NEST Query for exact text matching

2020-07-11 04:52发布

问题:

I am trying to write a NEST query that should return results based on exact string match. I have researched on web and there are suggestions about using Term, Match, MatchPhrase. I have tried all those but my searches are returning results that contains part of search string. For example, In my database i have following rows of email addresses:

ter@gmail.com

ter@hotmail.com

terrance@hotmail.com

Irrespective of whether i use:

client.Search<Emails>(s => s.From(0)
                        .Size(MaximumSearchResultsSize)
                        .Query(q => q.Term( p=> p.OnField(fielname).Value(fieldValue))))

or

  client.Search<Emails>(s => s.From(0).
                              Size(MaximumPaymentSearchResults).
                              Query(q=>q.Match(p=>p.OnField(fieldName).Query(fieldValue))));                                              

My search results are always returning rows containing "partial search" string.

So, if i provide the search string as "ter", I am still getting all the 3 rows. ter@gmail.com

ter@hotmail.com

terrance@hotmail.com

I expect to see no rows returned if the search string is "ter".If the search string is "ter@hotmail.com" then i would like to see only "ter@hotmail.com".

Not sure what am i doing wrong.

回答1:

Based on the information you have provided in the question, it sounds like the field that contains the email address has been indexed with the Standard Analyzer, the default analyzer applied to string fields if no other analyzer has been specified or the field is not marked as not_analyzed.

The implications of the standard analyzer on a given string input can be seen by using the Analyze API of Elasticsearch:

curl -XPOST "http://localhost:9200/_analyze?analyzer=standard&text=ter%40gmail.com

The text input needs to be url encoded, as demonstrated here with the @ symbol.
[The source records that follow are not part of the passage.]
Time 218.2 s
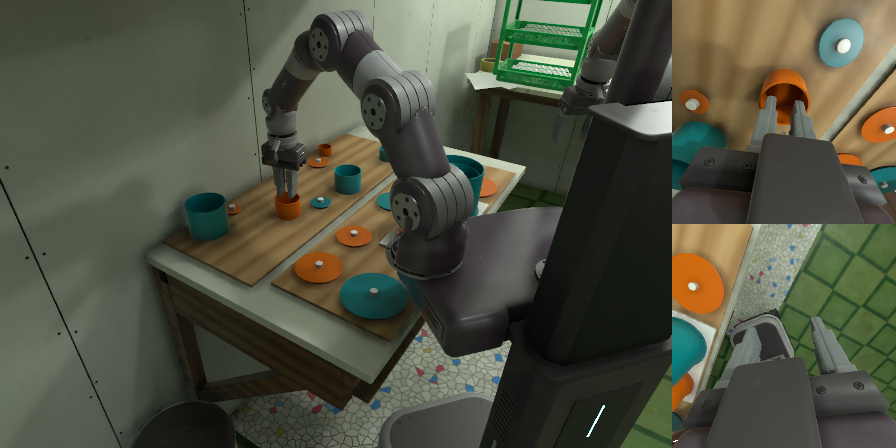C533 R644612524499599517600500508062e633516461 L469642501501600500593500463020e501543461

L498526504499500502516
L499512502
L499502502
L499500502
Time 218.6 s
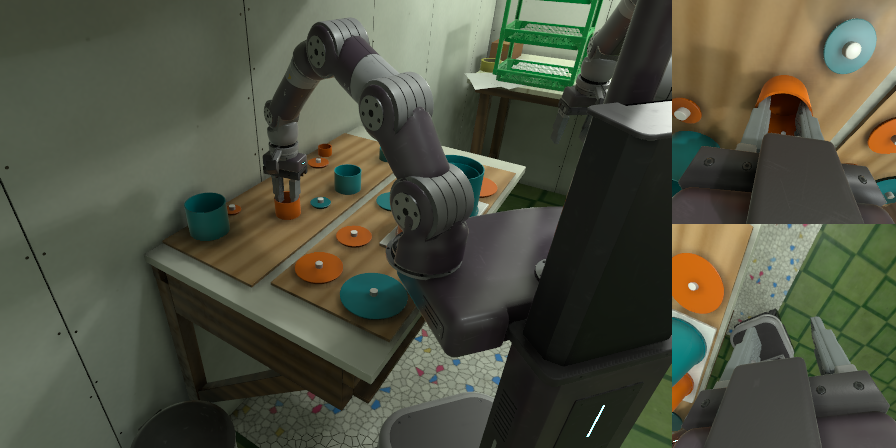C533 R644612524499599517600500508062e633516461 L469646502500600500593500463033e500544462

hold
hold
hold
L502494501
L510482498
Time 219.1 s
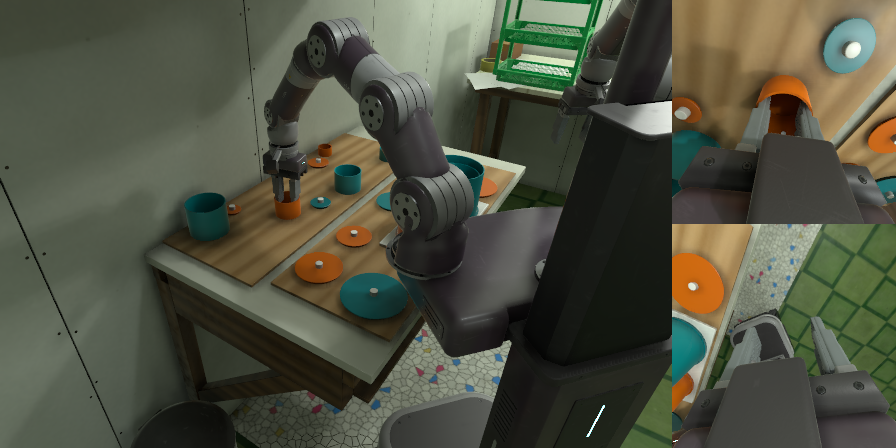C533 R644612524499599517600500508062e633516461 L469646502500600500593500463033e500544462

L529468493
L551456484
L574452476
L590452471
The results of running this query are

{
   "tokens": [
      {
         "token": "ter",
         "start_offset": 0,
         "end_offset": 3,
         "type": "<ALPHANUM>",
         "position": 1
      },
      {
         "token": "gmail.com",
         "start_offset": 4,
         "end_offset": 13,
         "type": "<ALPHANUM>",
         "position": 2
      }
   ]
}

We can see that the standard analyzer produces two tokens for the input, ter and gmail.com, and this is what will be stored in the inverted index for the field.
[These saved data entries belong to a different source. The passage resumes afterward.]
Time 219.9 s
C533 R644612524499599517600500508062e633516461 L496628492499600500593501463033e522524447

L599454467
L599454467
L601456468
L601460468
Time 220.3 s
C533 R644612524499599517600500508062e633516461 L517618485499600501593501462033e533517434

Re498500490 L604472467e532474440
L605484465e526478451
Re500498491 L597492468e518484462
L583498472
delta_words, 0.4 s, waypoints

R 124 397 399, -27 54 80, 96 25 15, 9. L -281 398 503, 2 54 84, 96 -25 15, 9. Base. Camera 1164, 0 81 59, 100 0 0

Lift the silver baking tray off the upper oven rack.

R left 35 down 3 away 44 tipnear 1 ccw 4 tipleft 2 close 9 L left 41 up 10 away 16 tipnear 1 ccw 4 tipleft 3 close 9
Now, running a Match query will cause the input to the match query to be analyzed, by default using the same analyzer as the one found in the mapping definition for the field on which the match query is being applied.

The resulting tokens from this match query analysis are then combined by default into a boolean or query such that any document that contains any one of the tokens in inverted index for the field will be a match. For the example

text ter@gmail.com, this would mean any documents that have a match for ter or gmail.com for the field would be a hit

// Indexing
input: ter@gmail.com -> standard analyzer -> ter,gmail.com in inverted index

// Querying
input: ter@gmail.com -> match query -> docs with ter or gmail.com are a hit!

Clearly, for an exact match, this is not what we intend at all!

Running a Term query will cause the input to the term query to not be analyzed i.e. it's a query for an exact match to the term input, but running this on a field that has been analyzed at index time could potentially be a problem; since the value for the field has undergone analysis but the input to the term query has not, you are going to get results returned that exactly match the term input as a result of the analysis that happened at index time. For example

// Indexing
input: ter@gmail.com -> standard analyzer -> ter,gmail.com in inverted index

// Querying
input: ter@gmail.com -> term query -> No exact matches for ter@gmail.com

input: ter -> term query -> docs with ter in inverted index are a hit!

This is not what we want either!

What we probably want to do with this field is set it to be not_analyzed in the mapping definition

putMappingDescriptor
    .MapFromAttributes()
    .Properties(p => p
        .String(s => s.Name(n => n.FieldName).Index(FieldIndexOption.NotAnalyzed)
    );

With this in place, we can search for exact matches with a Term filter using a Filtered query

// change dynamic to your type
var docs = client.Search<dynamic>(b => b
    .Query(q => q
        .Filtered(fq => fq
            .Filter(f => f
                .Term("fieldName", "ter@gmail.com")
            )
        )
    )
);

which will produce the following query DSL

{
  "query": {
    "filtered": {
      "filter": {
        "term": {
          "fieldName": "ter@gmail.com"
        }
      }
    }
  }
}


回答2:

You can also do a MatchPhrasePrefix query to get an 'Exact' match performed.

.MatchPhrasePrefix(ma => ma.Field(field).Query(query))